160 13:58 <digi_james> ....which allows the caller to receive specific script errors, unlike the parallel case
161 13:59 <digi_james> Previously, you would get policy or consensus failures
162 13:59 <jnewbery> ariard: yes that's particularly obscure, but just the fact that we're calling CheckInputs() again seems pretty weird until you realise it's specifically for caching
163 13:59 <digi_james> That no longer the case
164 13:59 <ariard> I mean CheckInputsFromMempoolAndCache seems only an optimization in case of softfork activation, which doesn't happen often,so you add a burden for every tx getting into memppol
166 14:00 <jnewbery> ariard: no, it's an optimization for all txs
167 14:00 <hugohn> scriptExecutionCache.insert(hash_cache_entry); is called in the running parallel case
168 14:00 <jnewbery> before CheckInputsFromMempoolAndCache we haven't validated the scripts according to consensus rules
169 14:00 <ariard> but couldn't we cache at once in the first calls of CheckInputs ?
170 14:01 <ariard> oh gotcha it's because the check against consensus rules is only in case of standardness check failure
171 14:01 <jnewbery> ariard: no, because the first time round, if the scripts succeed verification with policy rules, we don't check against consensus rules
172 14:01 <jnewbery> exactly
173 14:01 <ariard> that's weird
174 14:02 <fjahr> Before everyone leaves, question on code structure/naming: I would like to understand the reasoning for wrapping CheckInputs() in RunCheckInputsMaybeParallel(). Rather than that I would probably have put that logic into ChecksInputs() itself and then have it delegate to CheckInputsParallel() or so. I would like to understand if there are other factors at play that I am not seeing, like keeping the changes in
175 14:02 <fjahr> CheckInputs() as minimal as possible for example. Then the chosen structure would make more sense to me.
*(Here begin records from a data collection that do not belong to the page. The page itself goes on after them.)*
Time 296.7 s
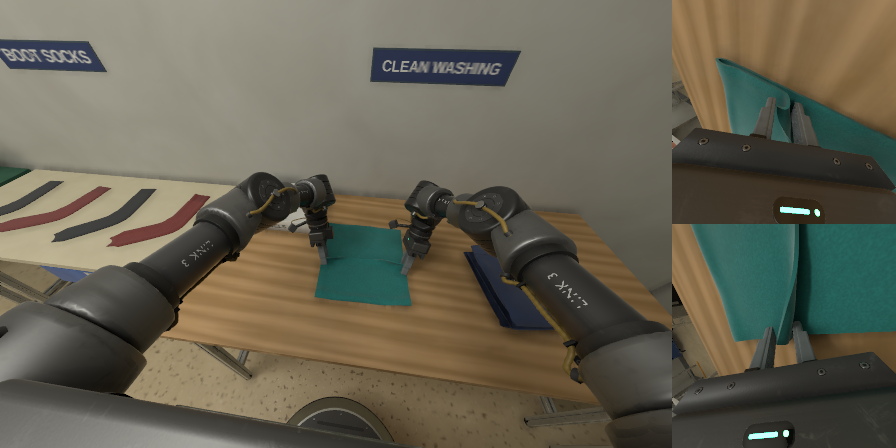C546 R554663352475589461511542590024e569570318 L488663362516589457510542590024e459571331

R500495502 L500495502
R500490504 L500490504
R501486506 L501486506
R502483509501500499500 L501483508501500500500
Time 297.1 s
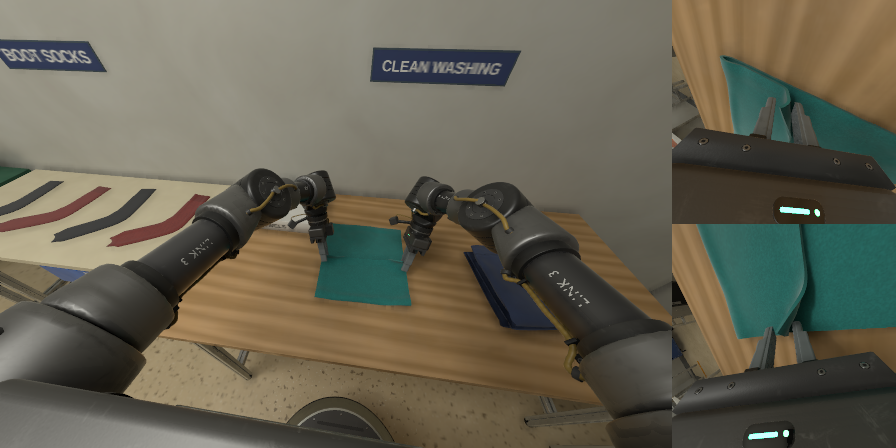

177 14:03 <jnewbery> I also thought that was a bit weird, but didn't look into alternative ways of doing it
178 14:04 <digi_james> Ok, if you don't mind, Id suggest wrapping it up here.
179 14:04 <jnewbery> Thanks digi_james!
181 14:04 <digi_james> jnewbery: Cheer!
182 14:04 <digi_james> *Cheers
183 14:04 <jnewbery> Tough PR this week. Great job uncovering the subtleties.
184 14:04 <hugohn> wouldn't one reason be that CheckInputs() is also called by BlockConnected(), which already does things in parallel?
185 14:05 <jonatack> Thanks digi_james and everyone!